In a nutshell, this post is going to be about using natural and surrogate keys in Entity Framework.
Definitions and a Simple Example
A surrogate key is a key (the type doesn’t really matter) with no business meaning that is used to uniquely identify a record in a table. A natural key, on the other hand, DOES have a business meaning. Let’s look at an example.
public class Country
{
public int CountryId { get; set; }
public string Abbreviation { get; set; }
public string Name { get; set; }
}
In the above example, Country.CountryId is a primary key (obviously) that has no business meaning. Its only purpose is to identify a country record. Hence, CountryId is a surrogate key.
Now let’s look at the same entity rewritten to use the natural key:
[Index(nameof(Name), IsUnique = true)]
public class Country
{
public int CountryId { get; set; }
public string Abbreviation { get; set; }
public string Name { get; set; }
}
Wait, something is not right. Why CountryId is still there? For the sake of the demonstration, imagine that it’s there because Country entity already exists in the system and you don’t want to refactor the rest of the system to remove it right now (often it’s not an option). But then if the Country entity already exists in the system in it’s original form, why would we even consider introducing a natural key?
To answer that question, let’s introduce a NEW Guest entity:
public class Guest
{
public int GuestId { get; private set; }
// TODO: need to reference country
}
Later we need to reference a Country. As a quick win we could add a CountryId property to Guest entity (using a surrogate key reference). We’ve probably all configured Entity Framework to work this way, so I will skip the configuration code for this. Instead, let us follow up on this and add a new requirement by saying that the corresponding UI needs to list the guest information including country of origin (e.g. for the invoicing purposes). That means our backend code would look somewhat like this:
dbContext.Guests.Include(g => Country);
or we could use projection with AutoMapper:
dbContext.Guests.ProjectTo<GuestDto>()
It doesn’t matter which option you choose. The underlying T-SQL query generated by Entity Framework will still include the JOIN Country statement. But that is only the case when we are using surrogate keys! Let us redesign the Guest entity to directly reference Country via a unique, natural key:
public class Guest
{
// ...
public string CountryName { get; private set; }
// ...
}
No additional JOIN statement is not needed for the query above. The country name is simply part of the Guest entity. Before we run it we need to configure EF to handle this new relationship accordingly:
// EntityTypeBuilder<Guest> entity
entity
.HasOne<Country>()
.WithMany()
.HasForeignKey(g => g.CountryName)
.HasPrincipalKey(c => c.Name)
// EntityTypeBuilder<Country> entity
entity
.HasIndex(c => c.Name)
.IsUnique();
Does Using Natural Keys Affect Performance?

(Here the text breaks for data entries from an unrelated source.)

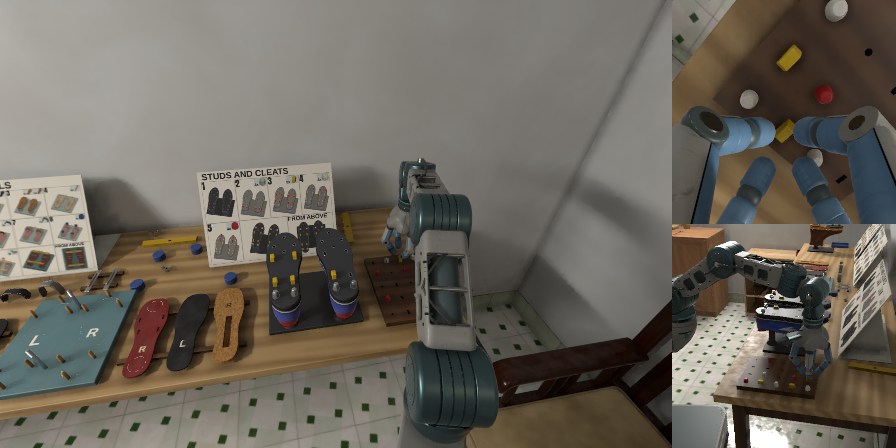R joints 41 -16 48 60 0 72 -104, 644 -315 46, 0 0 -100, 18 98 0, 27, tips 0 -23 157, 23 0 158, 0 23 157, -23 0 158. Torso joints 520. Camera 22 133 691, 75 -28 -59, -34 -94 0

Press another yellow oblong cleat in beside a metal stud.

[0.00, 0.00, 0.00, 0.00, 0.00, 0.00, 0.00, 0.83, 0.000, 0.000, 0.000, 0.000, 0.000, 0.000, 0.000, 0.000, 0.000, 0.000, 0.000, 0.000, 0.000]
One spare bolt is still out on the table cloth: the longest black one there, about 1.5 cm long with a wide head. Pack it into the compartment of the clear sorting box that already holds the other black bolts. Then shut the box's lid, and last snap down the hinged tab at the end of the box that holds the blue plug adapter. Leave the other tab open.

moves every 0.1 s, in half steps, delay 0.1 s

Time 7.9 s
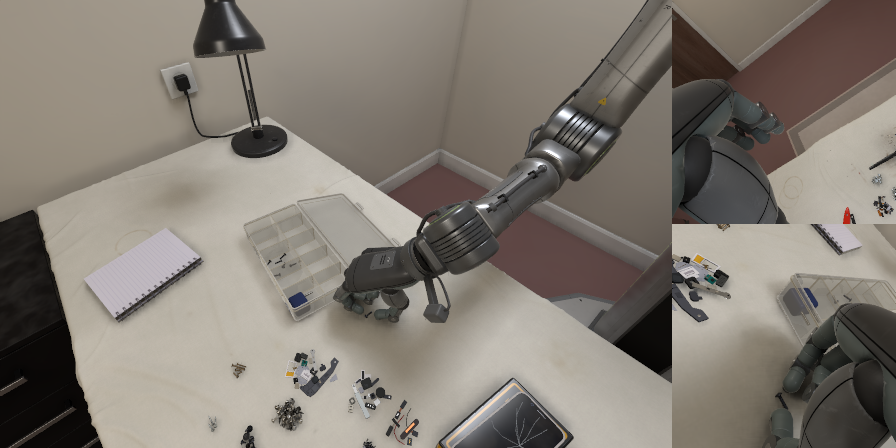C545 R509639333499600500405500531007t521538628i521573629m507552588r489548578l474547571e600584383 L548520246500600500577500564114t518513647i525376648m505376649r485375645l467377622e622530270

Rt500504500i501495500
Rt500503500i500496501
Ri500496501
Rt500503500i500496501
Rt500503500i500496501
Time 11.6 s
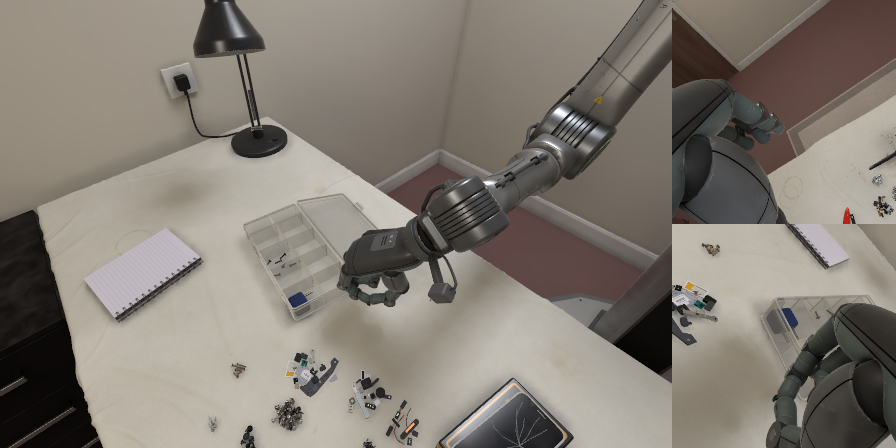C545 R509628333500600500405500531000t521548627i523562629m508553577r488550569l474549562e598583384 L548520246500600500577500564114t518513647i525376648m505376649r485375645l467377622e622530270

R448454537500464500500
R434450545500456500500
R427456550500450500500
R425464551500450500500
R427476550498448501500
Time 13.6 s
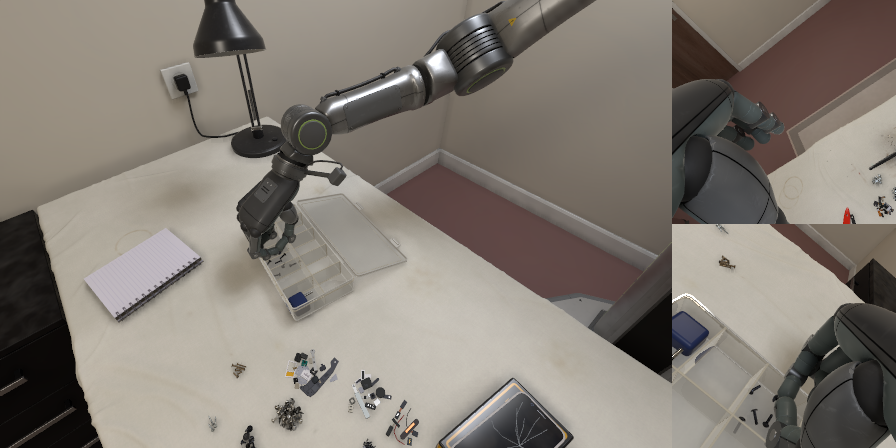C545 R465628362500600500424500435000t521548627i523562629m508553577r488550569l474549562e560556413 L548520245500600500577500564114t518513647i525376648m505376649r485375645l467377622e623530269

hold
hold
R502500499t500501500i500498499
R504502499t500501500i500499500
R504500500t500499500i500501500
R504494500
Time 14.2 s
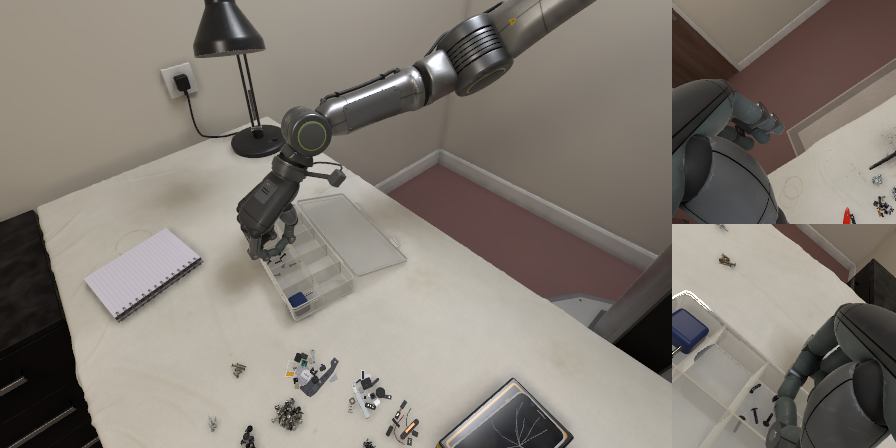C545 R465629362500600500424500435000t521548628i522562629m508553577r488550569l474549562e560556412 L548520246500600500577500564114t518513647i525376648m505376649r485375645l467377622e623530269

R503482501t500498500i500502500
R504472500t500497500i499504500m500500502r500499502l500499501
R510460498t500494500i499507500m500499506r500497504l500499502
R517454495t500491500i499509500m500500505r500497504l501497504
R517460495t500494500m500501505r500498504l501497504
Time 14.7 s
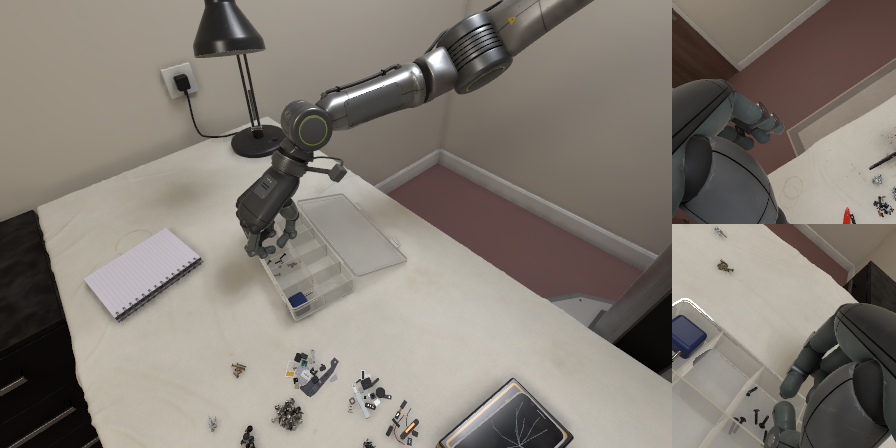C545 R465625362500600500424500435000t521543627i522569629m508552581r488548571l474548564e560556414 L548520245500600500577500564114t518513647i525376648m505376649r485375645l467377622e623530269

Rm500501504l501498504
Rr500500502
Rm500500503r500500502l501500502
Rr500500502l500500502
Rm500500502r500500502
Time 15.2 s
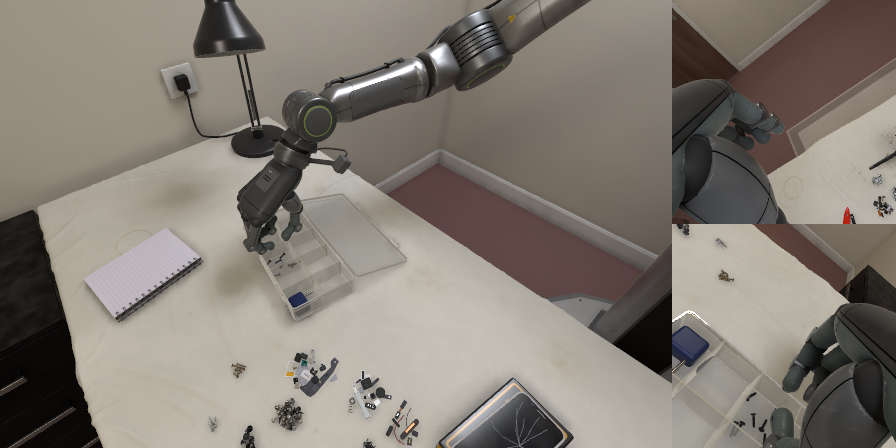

In general, no. I do not expect that the performance will ever be an issue, but it can happen in certain circumstances. You should approach this choice the same way when choosing an ORM over raw SQL or relational database over NoSQL.
When to Absolutely Avoid Using Natural Keys?
You have to be aware that natural keys are ‘owned’ by a business. Should it ever require renaming them, you’re gonna go bald in an instant from the stress (records in the parent AND the child tables will have to be updated). Remember that there is NEVER a guarantee that the choices you make will prove bulletproof over time. Even the Country example above isn’t immune to changes say as Turkey recently changing its name to Türkiye.